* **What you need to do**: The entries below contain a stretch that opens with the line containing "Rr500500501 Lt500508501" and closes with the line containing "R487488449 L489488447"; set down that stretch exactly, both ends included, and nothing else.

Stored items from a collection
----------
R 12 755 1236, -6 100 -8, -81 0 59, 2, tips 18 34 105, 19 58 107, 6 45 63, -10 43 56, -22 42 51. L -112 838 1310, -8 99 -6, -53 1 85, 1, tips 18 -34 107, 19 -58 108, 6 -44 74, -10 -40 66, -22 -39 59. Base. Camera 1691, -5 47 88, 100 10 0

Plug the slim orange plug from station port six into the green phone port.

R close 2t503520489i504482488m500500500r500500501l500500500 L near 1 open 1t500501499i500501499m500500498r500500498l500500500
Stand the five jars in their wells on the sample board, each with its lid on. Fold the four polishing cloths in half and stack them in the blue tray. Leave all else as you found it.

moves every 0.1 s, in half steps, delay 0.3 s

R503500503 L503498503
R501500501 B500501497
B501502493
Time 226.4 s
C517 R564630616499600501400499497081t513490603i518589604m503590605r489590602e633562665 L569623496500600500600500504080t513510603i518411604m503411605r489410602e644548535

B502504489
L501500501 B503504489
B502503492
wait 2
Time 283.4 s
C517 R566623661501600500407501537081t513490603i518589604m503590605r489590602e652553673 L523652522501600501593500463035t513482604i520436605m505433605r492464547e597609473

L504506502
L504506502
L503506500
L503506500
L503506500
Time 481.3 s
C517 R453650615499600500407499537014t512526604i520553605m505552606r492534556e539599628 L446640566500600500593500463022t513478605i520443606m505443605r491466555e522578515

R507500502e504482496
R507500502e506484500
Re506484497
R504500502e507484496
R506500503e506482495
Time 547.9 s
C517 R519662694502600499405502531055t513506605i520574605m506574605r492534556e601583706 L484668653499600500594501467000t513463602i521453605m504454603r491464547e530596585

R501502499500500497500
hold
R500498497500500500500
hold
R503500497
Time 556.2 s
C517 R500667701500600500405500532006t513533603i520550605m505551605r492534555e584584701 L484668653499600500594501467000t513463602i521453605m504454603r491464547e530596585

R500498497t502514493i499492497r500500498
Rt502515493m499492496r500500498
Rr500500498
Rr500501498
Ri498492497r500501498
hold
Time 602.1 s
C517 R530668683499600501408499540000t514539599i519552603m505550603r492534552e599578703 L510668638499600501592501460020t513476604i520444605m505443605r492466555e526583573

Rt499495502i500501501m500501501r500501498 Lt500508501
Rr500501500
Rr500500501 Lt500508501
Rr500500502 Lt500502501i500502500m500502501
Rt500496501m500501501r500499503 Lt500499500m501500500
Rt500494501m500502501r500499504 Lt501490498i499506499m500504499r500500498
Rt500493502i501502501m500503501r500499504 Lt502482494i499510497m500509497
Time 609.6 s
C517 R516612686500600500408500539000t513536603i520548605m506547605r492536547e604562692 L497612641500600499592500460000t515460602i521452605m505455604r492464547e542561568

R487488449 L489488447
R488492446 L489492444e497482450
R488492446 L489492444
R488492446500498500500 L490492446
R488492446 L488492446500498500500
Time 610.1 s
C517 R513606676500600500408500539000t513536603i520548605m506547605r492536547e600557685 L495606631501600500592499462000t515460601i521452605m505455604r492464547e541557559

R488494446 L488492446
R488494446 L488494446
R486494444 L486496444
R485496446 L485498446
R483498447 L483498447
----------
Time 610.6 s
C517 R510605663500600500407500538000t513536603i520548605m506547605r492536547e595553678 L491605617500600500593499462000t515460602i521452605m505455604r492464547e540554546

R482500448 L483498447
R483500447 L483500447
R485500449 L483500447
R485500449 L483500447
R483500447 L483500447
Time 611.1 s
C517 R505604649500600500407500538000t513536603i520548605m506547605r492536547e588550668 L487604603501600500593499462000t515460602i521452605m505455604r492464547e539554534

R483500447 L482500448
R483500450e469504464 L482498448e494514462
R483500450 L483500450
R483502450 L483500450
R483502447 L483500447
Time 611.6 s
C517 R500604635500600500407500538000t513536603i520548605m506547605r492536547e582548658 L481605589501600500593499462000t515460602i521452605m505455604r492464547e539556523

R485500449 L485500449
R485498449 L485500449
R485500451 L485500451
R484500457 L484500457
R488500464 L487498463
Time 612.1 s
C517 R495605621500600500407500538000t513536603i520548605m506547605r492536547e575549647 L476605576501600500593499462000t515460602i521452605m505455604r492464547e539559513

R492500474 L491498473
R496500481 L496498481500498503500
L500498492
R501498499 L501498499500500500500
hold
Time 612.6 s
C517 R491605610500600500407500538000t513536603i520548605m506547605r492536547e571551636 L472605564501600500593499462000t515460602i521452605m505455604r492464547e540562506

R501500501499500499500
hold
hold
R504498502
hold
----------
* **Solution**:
Rr500500501 Lt500508501
Rr500500502 Lt500502501i500502500m500502501
Rt500496501m500501501r500499503 Lt500499500m501500500
Rt500494501m500502501r500499504 Lt501490498i499506499m500504499r500500498
Rt500493502i501502501m500503501r500499504 Lt502482494i499510497m500509497
Time 609.6 s
C517 R516612686500600500408500539000t513536603i520548605m506547605r492536547e604562692 L497612641500600499592500460000t515460602i521452605m505455604r492464547e542561568

R487488449 L489488447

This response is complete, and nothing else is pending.